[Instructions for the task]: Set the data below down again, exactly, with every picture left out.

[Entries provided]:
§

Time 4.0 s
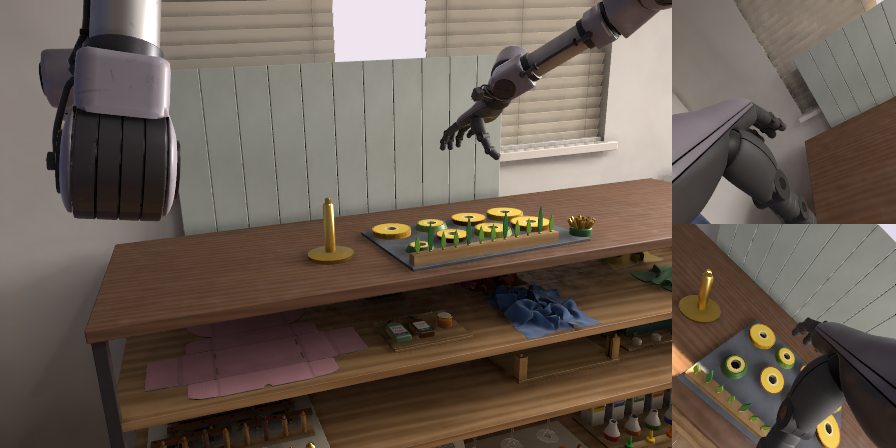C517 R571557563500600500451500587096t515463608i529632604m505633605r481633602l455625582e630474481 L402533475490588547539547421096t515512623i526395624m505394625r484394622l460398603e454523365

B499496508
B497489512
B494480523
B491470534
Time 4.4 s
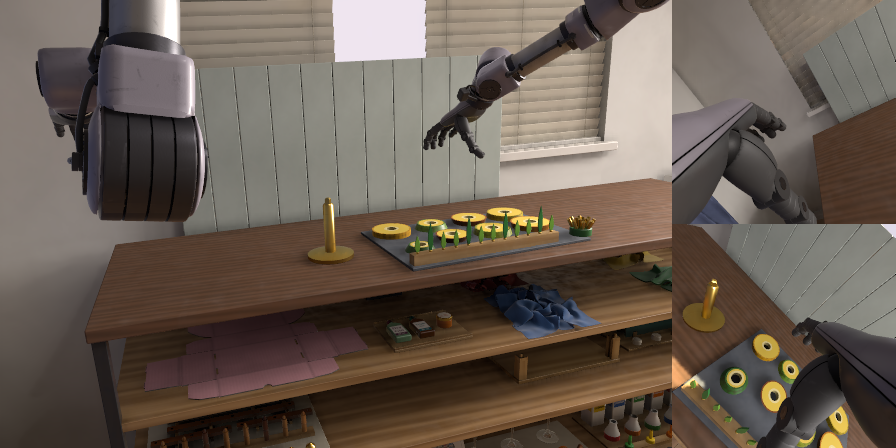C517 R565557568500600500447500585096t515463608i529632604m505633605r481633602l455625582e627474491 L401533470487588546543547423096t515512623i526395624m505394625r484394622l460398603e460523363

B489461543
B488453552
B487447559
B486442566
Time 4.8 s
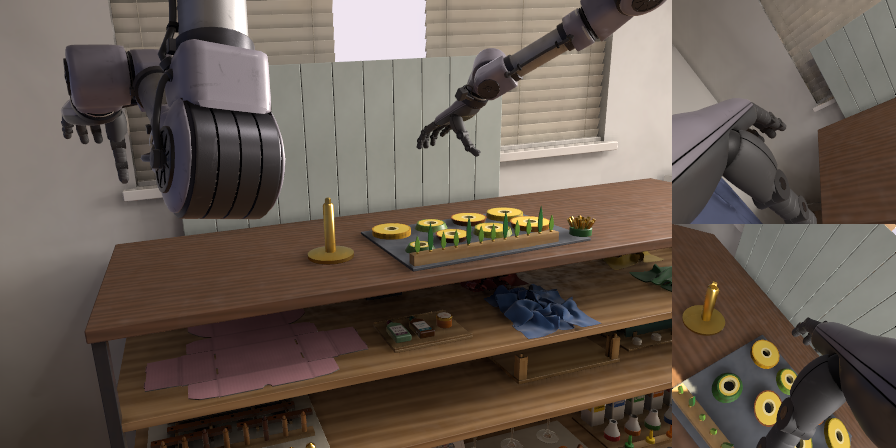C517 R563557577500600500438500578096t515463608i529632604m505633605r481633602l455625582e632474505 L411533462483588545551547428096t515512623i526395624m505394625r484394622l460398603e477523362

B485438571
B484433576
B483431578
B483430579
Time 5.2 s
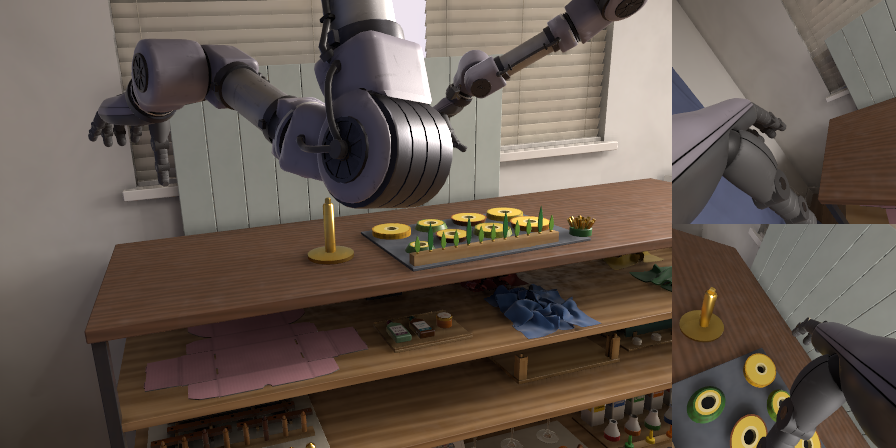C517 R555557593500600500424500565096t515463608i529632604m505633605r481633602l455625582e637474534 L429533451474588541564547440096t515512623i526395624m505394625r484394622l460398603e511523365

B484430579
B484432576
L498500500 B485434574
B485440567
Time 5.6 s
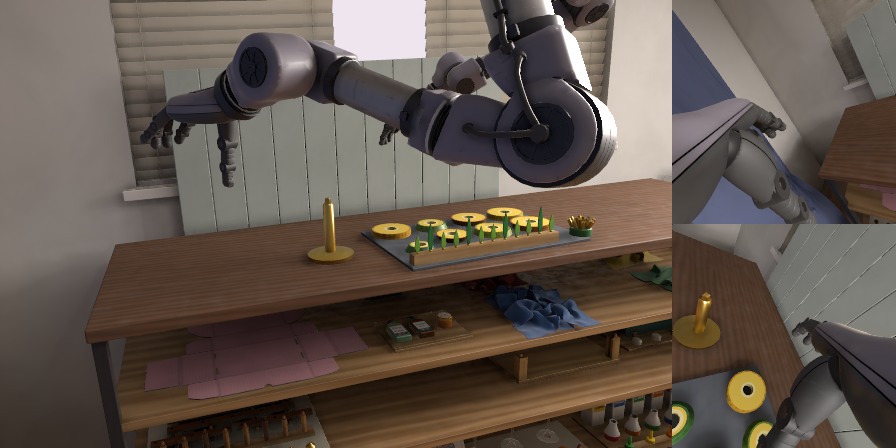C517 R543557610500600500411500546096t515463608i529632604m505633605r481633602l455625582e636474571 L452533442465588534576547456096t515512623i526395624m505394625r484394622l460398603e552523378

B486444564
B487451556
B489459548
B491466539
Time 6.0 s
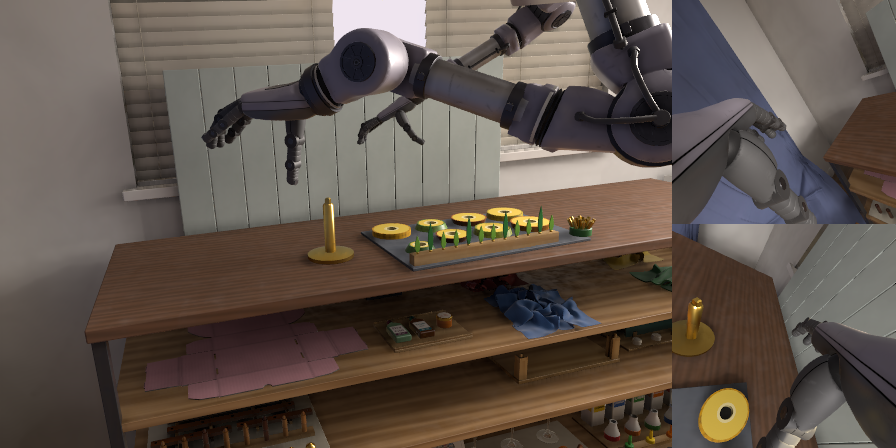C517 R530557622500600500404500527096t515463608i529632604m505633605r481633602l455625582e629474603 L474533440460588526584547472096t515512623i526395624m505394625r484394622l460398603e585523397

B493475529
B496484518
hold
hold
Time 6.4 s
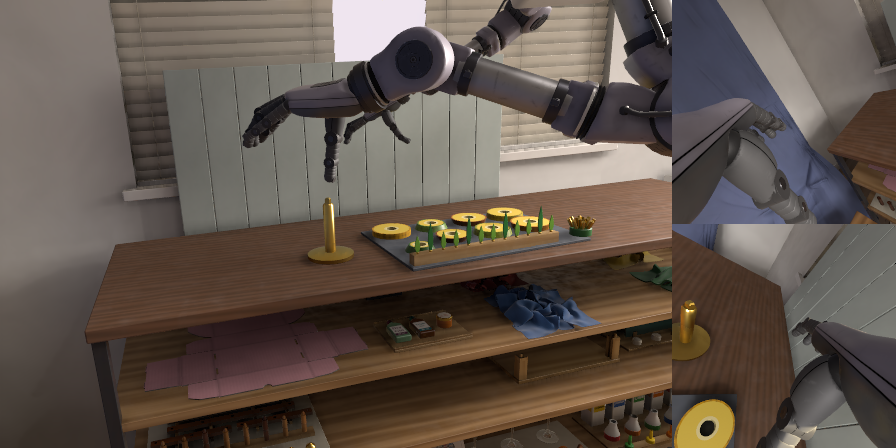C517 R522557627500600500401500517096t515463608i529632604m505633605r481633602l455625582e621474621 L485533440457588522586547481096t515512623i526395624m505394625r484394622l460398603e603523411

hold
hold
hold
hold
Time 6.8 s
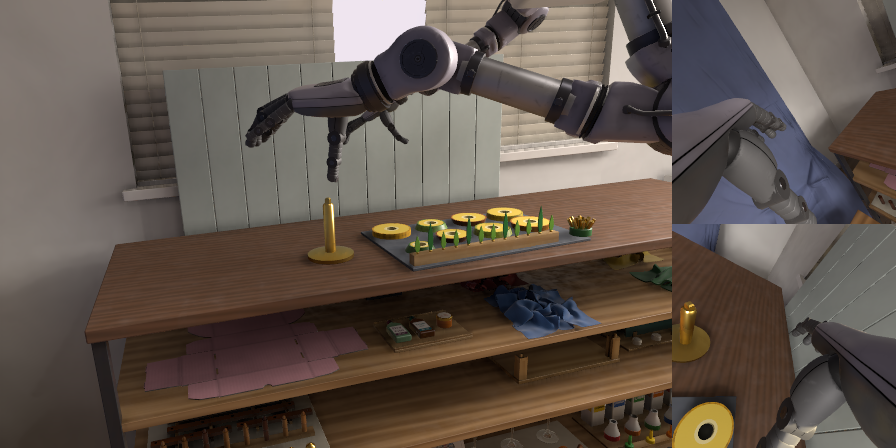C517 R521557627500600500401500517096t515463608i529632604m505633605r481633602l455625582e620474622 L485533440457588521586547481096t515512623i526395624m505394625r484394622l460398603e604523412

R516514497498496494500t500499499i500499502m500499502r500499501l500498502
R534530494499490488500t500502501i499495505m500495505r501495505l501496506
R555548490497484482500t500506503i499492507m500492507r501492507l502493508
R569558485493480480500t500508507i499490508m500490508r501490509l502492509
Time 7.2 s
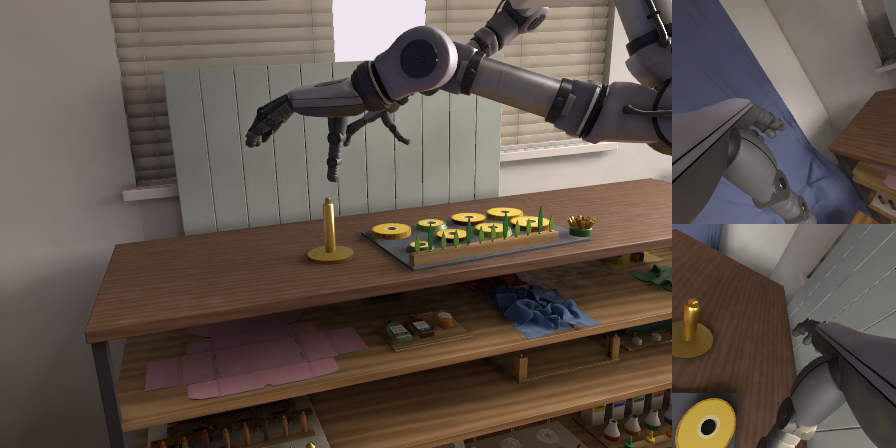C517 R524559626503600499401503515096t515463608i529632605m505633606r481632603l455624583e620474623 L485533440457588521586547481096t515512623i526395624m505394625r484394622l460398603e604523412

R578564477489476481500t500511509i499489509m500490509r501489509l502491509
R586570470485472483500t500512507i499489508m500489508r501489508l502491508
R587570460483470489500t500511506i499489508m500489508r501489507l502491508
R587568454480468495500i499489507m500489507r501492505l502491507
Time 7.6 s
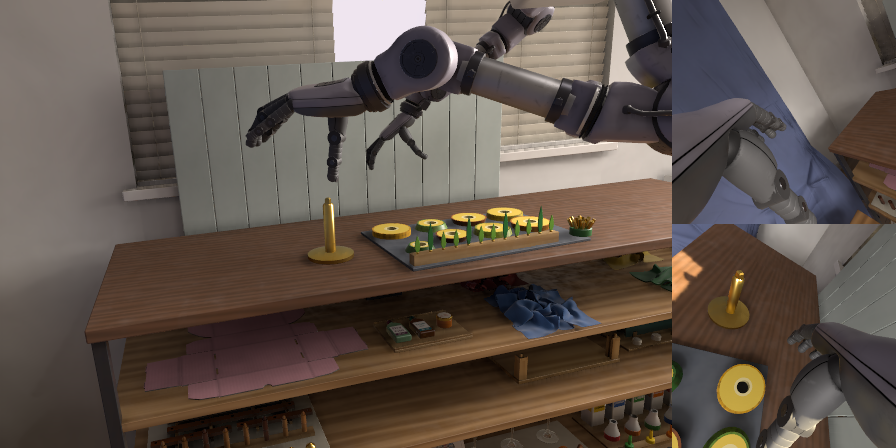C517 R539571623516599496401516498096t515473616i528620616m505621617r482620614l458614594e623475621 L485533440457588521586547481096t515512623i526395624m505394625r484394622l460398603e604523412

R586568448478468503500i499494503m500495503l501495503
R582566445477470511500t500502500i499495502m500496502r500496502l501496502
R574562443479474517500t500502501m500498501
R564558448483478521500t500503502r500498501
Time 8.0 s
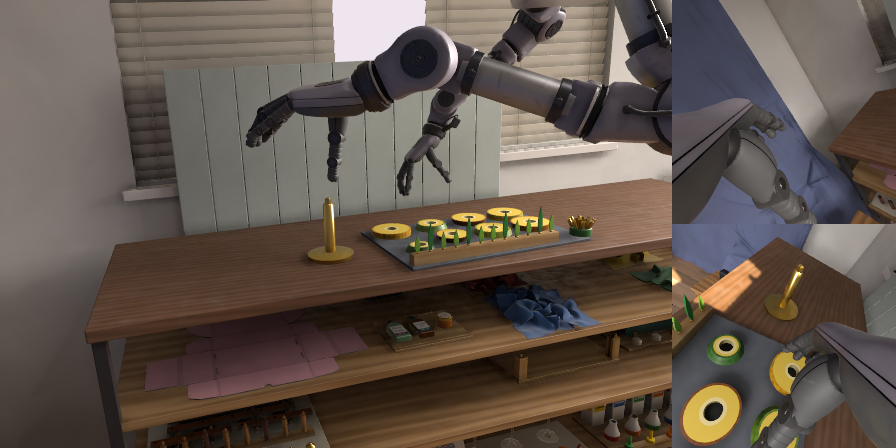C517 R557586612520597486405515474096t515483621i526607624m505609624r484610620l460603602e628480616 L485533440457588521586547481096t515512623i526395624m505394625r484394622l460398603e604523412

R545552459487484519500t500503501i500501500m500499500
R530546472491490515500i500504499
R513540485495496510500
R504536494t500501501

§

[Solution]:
Time 4.0 s
C517 R571557563500600500451500587096t515463608i529632604m505633605r481633602l455625582e630474481 L402533475490588547539547421096t515512623i526395624m505394625r484394622l460398603e454523365

B499496508
B497489512
B494480523
B491470534
Time 4.4 s
C517 R565557568500600500447500585096t515463608i529632604m505633605r481633602l455625582e627474491 L401533470487588546543547423096t515512623i526395624m505394625r484394622l460398603e460523363

B489461543
B488453552
B487447559
B486442566
Time 4.8 s
C517 R563557577500600500438500578096t515463608i529632604m505633605r481633602l455625582e632474505 L411533462483588545551547428096t515512623i526395624m505394625r484394622l460398603e477523362

B485438571
B484433576
B483431578
B483430579
Time 5.2 s
C517 R555557593500600500424500565096t515463608i529632604m505633605r481633602l455625582e637474534 L429533451474588541564547440096t515512623i526395624m505394625r484394622l460398603e511523365

B484430579
B484432576
L498500500 B485434574
B485440567
Time 5.6 s
C517 R543557610500600500411500546096t515463608i529632604m505633605r481633602l455625582e636474571 L452533442465588534576547456096t515512623i526395624m505394625r484394622l460398603e552523378

B486444564
B487451556
B489459548
B491466539
Time 6.0 s
C517 R530557622500600500404500527096t515463608i529632604m505633605r481633602l455625582e629474603 L474533440460588526584547472096t515512623i526395624m505394625r484394622l460398603e585523397

B493475529
B496484518
hold
hold
Time 6.4 s
C517 R522557627500600500401500517096t515463608i529632604m505633605r481633602l455625582e621474621 L485533440457588522586547481096t515512623i526395624m505394625r484394622l460398603e603523411

hold
hold
hold
hold
Time 6.8 s
C517 R521557627500600500401500517096t515463608i529632604m505633605r481633602l455625582e620474622 L485533440457588521586547481096t515512623i526395624m505394625r484394622l460398603e604523412

R516514497498496494500t500499499i500499502m500499502r500499501l500498502
R534530494499490488500t500502501i499495505m500495505r501495505l501496506
R555548490497484482500t500506503i499492507m500492507r501492507l502493508
R569558485493480480500t500508507i499490508m500490508r501490509l502492509
Time 7.2 s
C517 R524559626503600499401503515096t515463608i529632605m505633606r481632603l455624583e620474623 L485533440457588521586547481096t515512623i526395624m505394625r484394622l460398603e604523412

R578564477489476481500t500511509i499489509m500490509r501489509l502491509
R586570470485472483500t500512507i499489508m500489508r501489508l502491508
R587570460483470489500t500511506i499489508m500489508r501489507l502491508
R587568454480468495500i499489507m500489507r501492505l502491507
Time 7.6 s
C517 R539571623516599496401516498096t515473616i528620616m505621617r482620614l458614594e623475621 L485533440457588521586547481096t515512623i526395624m505394625r484394622l460398603e604523412

R586568448478468503500i499494503m500495503l501495503
R582566445477470511500t500502500i499495502m500496502r500496502l501496502
R574562443479474517500t500502501m500498501
R564558448483478521500t500503502r500498501
Time 8.0 s
C517 R557586612520597486405515474096t515483621i526607624m505609624r484610620l460603602e628480616 L485533440457588521586547481096t515512623i526395624m505394625r484394622l460398603e604523412

R545552459487484519500t500503501i500501500m500499500
R530546472491490515500i500504499
R513540485495496510500
R504536494t500501501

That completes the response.